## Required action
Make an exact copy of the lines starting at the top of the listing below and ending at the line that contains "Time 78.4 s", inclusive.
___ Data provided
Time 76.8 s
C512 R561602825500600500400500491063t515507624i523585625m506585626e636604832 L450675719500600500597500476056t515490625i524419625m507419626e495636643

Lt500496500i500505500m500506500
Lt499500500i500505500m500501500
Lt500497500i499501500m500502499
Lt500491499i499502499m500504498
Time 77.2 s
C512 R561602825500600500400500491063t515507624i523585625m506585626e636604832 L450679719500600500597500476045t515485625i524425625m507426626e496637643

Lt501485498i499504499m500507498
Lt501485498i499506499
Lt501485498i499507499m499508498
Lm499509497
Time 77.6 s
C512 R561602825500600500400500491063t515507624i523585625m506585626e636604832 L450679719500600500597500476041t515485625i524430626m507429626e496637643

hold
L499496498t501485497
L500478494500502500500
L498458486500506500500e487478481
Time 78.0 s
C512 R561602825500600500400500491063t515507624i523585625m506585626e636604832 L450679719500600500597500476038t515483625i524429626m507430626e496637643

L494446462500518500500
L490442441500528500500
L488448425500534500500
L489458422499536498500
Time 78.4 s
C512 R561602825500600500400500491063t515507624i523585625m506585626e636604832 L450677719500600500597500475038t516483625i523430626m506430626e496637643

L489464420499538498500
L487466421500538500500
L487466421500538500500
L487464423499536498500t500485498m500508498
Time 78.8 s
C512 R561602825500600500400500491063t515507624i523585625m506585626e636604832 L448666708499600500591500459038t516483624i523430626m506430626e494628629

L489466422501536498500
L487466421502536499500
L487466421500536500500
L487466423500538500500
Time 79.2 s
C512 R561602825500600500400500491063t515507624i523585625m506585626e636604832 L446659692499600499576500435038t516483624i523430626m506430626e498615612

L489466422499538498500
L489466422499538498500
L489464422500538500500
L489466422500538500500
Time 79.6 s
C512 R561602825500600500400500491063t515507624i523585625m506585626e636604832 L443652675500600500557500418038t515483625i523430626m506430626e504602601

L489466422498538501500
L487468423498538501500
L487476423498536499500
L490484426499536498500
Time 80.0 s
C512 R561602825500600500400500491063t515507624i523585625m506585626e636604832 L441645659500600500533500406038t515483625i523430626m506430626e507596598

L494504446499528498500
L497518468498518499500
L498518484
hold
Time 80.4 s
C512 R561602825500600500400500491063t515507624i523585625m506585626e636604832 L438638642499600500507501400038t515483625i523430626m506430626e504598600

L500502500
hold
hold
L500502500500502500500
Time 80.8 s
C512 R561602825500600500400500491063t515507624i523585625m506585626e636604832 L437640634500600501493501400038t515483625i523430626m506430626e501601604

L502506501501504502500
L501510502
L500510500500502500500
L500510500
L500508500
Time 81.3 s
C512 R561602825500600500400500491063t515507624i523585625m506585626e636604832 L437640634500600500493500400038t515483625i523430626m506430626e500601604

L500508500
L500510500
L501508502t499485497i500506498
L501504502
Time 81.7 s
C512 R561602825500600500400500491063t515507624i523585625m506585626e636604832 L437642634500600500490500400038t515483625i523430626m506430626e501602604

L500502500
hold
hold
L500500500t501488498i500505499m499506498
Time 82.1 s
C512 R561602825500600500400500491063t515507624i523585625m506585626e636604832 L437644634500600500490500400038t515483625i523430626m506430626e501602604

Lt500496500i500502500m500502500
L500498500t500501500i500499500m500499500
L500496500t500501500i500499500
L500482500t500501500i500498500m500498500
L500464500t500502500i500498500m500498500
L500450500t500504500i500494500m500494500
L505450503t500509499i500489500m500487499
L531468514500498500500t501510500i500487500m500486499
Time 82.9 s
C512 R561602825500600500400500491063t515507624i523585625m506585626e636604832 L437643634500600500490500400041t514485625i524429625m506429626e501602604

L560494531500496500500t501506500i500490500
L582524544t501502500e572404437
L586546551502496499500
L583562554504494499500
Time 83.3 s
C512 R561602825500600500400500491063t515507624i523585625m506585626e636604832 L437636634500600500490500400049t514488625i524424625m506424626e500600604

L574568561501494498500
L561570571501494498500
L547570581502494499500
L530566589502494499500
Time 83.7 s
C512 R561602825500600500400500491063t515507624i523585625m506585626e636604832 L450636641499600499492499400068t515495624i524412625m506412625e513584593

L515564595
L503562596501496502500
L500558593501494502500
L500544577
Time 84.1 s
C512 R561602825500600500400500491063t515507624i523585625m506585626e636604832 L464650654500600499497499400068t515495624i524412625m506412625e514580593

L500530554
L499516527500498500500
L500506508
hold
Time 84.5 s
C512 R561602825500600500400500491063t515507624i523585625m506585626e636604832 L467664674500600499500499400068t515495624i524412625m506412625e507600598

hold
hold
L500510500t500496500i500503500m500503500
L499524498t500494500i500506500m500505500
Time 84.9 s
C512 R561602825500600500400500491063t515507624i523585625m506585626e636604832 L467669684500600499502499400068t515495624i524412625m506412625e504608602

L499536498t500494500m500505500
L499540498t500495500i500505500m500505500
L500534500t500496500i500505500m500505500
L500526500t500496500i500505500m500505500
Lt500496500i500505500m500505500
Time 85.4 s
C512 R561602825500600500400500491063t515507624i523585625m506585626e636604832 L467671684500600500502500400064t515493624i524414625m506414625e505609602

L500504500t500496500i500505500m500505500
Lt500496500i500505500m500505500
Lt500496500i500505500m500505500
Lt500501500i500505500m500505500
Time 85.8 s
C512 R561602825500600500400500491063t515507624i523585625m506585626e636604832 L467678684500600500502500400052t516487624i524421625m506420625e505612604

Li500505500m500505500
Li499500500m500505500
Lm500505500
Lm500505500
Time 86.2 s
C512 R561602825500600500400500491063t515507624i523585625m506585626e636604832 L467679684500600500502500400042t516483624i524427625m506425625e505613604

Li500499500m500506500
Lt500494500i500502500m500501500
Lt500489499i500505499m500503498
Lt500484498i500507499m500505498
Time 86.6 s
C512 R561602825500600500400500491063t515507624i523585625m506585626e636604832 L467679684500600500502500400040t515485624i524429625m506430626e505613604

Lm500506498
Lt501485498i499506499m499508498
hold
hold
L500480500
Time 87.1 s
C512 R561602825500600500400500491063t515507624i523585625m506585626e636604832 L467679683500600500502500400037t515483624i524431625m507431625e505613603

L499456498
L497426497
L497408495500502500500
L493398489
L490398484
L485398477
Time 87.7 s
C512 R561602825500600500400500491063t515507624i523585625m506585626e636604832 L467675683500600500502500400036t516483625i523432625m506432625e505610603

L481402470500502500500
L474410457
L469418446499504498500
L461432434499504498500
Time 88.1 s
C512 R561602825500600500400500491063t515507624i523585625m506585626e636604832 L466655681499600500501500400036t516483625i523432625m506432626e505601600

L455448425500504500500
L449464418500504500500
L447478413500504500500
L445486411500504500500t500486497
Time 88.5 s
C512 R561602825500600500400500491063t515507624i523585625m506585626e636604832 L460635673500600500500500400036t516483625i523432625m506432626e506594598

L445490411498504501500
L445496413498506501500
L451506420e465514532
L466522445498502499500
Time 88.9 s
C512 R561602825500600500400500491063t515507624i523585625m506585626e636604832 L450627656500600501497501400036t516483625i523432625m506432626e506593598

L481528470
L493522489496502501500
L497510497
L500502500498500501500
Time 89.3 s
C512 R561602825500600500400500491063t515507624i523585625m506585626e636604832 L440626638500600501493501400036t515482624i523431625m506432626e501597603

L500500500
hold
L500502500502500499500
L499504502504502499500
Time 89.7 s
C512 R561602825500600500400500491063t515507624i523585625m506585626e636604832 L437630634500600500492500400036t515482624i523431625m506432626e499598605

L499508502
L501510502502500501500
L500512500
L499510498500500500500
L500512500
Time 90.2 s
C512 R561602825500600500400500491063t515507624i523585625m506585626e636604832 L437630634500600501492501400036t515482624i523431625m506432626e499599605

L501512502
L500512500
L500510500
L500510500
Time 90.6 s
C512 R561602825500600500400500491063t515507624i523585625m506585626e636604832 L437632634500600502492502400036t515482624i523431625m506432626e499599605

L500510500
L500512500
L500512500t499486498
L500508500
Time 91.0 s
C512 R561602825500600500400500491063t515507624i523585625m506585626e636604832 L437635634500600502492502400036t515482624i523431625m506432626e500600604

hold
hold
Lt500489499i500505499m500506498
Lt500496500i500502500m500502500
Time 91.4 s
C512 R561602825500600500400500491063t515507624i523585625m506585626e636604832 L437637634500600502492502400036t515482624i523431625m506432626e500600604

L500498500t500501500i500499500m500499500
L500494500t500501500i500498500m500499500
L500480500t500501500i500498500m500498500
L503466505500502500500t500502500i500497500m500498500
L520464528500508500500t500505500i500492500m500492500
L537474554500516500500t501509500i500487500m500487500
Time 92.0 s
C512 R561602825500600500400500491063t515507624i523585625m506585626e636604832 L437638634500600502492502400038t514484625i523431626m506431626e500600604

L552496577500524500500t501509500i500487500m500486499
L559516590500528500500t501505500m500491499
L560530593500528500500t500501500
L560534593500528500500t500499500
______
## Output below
Time 76.8 s
C512 R561602825500600500400500491063t515507624i523585625m506585626e636604832 L450675719500600500597500476056t515490625i524419625m507419626e495636643

Lt500496500i500505500m500506500
Lt499500500i500505500m500501500
Lt500497500i499501500m500502499
Lt500491499i499502499m500504498
Time 77.2 s
C512 R561602825500600500400500491063t515507624i523585625m506585626e636604832 L450679719500600500597500476045t515485625i524425625m507426626e496637643

Lt501485498i499504499m500507498
Lt501485498i499506499
Lt501485498i499507499m499508498
Lm499509497
Time 77.6 s
C512 R561602825500600500400500491063t515507624i523585625m506585626e636604832 L450679719500600500597500476041t515485625i524430626m507429626e496637643

hold
L499496498t501485497
L500478494500502500500
L498458486500506500500e487478481
Time 78.0 s
C512 R561602825500600500400500491063t515507624i523585625m506585626e636604832 L450679719500600500597500476038t515483625i524429626m507430626e496637643

L494446462500518500500
L490442441500528500500
L488448425500534500500
L489458422499536498500
Time 78.4 s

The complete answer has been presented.